Test URLs and IP addresses

See Test URLs and IP addresses.

Sign-off

After you have completed your user acceptance testing you must send a 'sign off' email to your Qvalent implementation manager. The email will state that you have successfully tested all aspects of the solution and you are ready for it to be moved into production.

A sample sign off email is included below.

To: Qvalent_implementation_manager

Cc: Westpac_implementation_manager

Subject: QuickVoice sign off

We have successfully completed user acceptance testing. 
Our tests covered all areas of the solution. They included QuickVoice payments, reporting and QuickStream Portal admin tasks.

Our QuickVoice payment tests covered:

-   Approved transactions
-   Declined transactions
-   Invalid payment details
-   Duplicate payments

Our reporting tests covered:

-   Retrieving the daily payment report
-   Uploading the payment report into our system

Our QuickStream Portal admin tests covered:

-   Creating users
-   Assigning roles to users
-   Searching for payments
-   Refunding payments

We are satisfied with the results of these tests and we are ready for the solution to be moved into production.

Regards,
John Smith

Production lodgement

See Production lodgement.

Production URLs and IP addresses

See Production URLs and IP addresses.

Go live

Once production lodgement is complete and you are satisfied with the results of your low value tests in production you are ready to go live. The term "go live" represents the date you will make the solution available to your customers.

At this stage of the implementation process there are only a few tasks left to complete. They are:

  • Before the go live date, communicate with your customers to inform them about the new payment process.

  • On the go live date, update the appropriate page (or pages) on your website to make the new solution available to your customers.

After you go live, Qvalent and Westpac will closely monitor the solution. This is known as the "monitoring phase" and lasts for two weeks. During this time, if you have any questions or concerns about the solution you should communicate directly with your Qvalent implementation manager.

Post implementation

Once the two week monitoring phase is over the implementation process is officially complete. Your Qvalent implementation manager will hand the solution over to the Qvalent helpdesk. The helpdesk will be responsible for day to day monitoring of the solution and resolving any issues that occur.

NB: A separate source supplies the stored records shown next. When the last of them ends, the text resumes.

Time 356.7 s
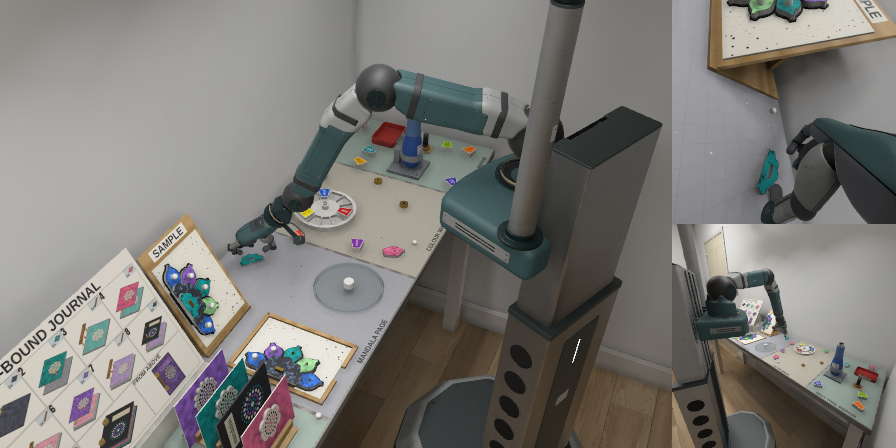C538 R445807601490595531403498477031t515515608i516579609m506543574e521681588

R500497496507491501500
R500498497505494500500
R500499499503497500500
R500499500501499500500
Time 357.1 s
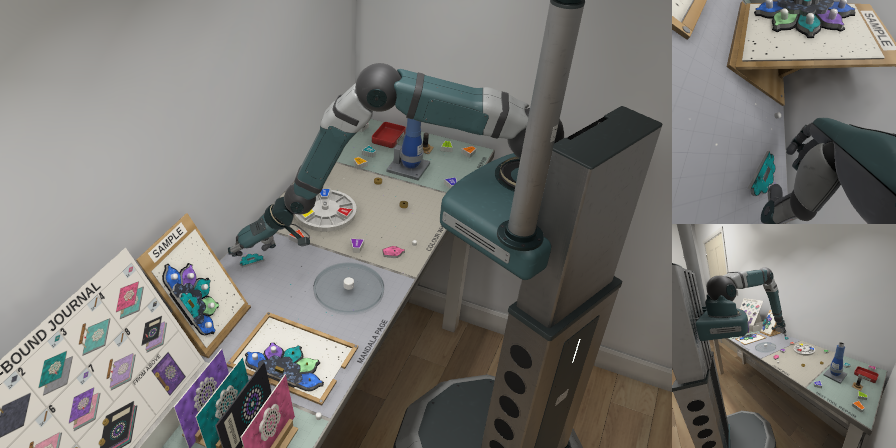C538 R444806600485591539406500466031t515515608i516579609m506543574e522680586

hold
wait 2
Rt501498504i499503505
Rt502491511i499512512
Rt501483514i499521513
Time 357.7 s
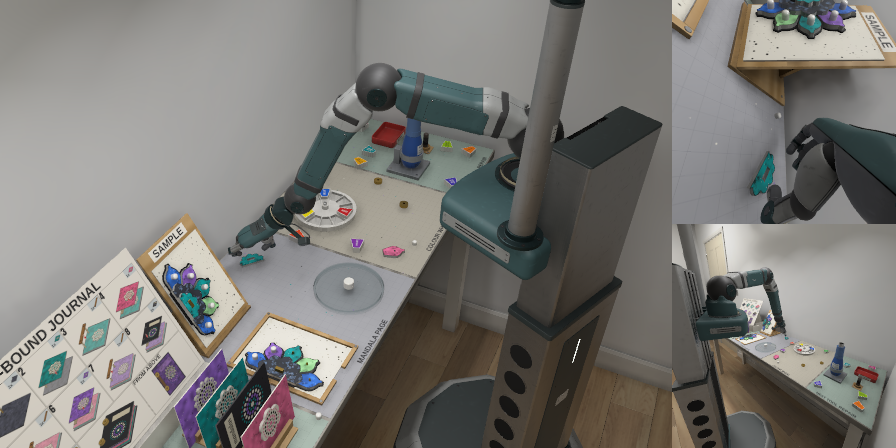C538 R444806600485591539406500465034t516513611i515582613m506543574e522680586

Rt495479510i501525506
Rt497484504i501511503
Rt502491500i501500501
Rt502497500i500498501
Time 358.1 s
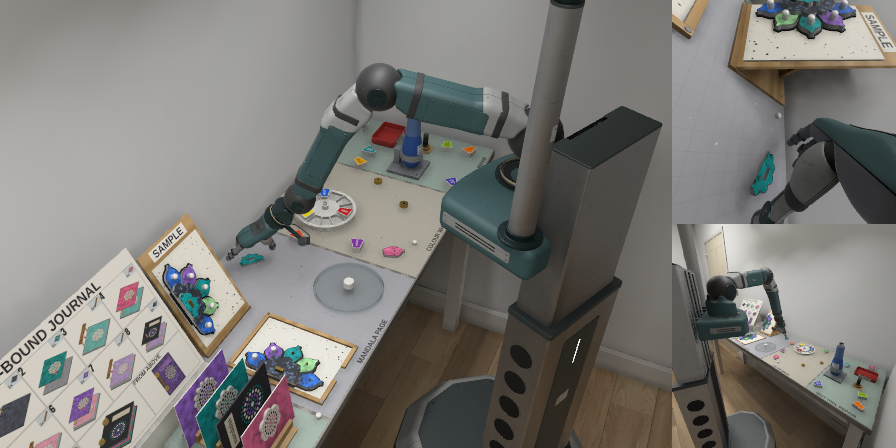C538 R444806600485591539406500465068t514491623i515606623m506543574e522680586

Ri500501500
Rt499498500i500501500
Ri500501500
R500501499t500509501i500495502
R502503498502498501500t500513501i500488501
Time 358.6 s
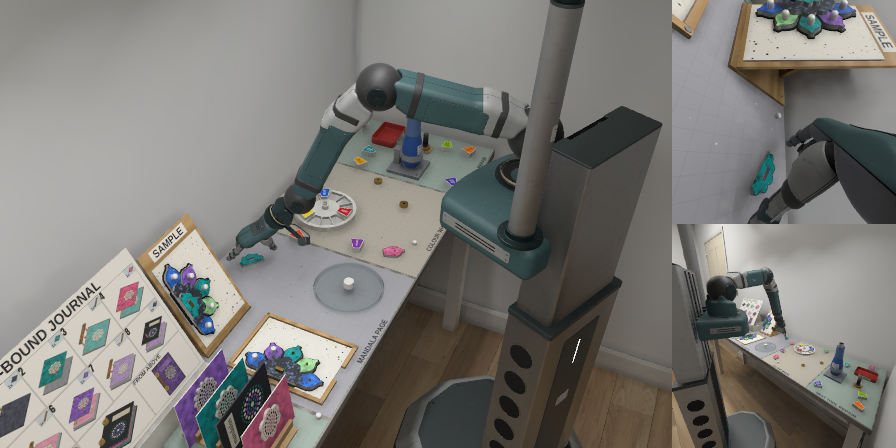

If you have any questions or concerns about the solution at this point contact the helpdesk: QuickStream Technical Support.

Transaction settlement

See Transaction processing and settlement.

Response codes

See Transaction Response Codes.

Requirements checklist

Download the Checklist.

The purpose of this section is to help identify your requirements. Use the checklist as follows:

  1. Download the requirements checklist and rename it with your company name.
  2. Complete as much of the checklist as you can before your first meeting with Westpac.
  3. Use the checklist to understand the steps required to implement this product.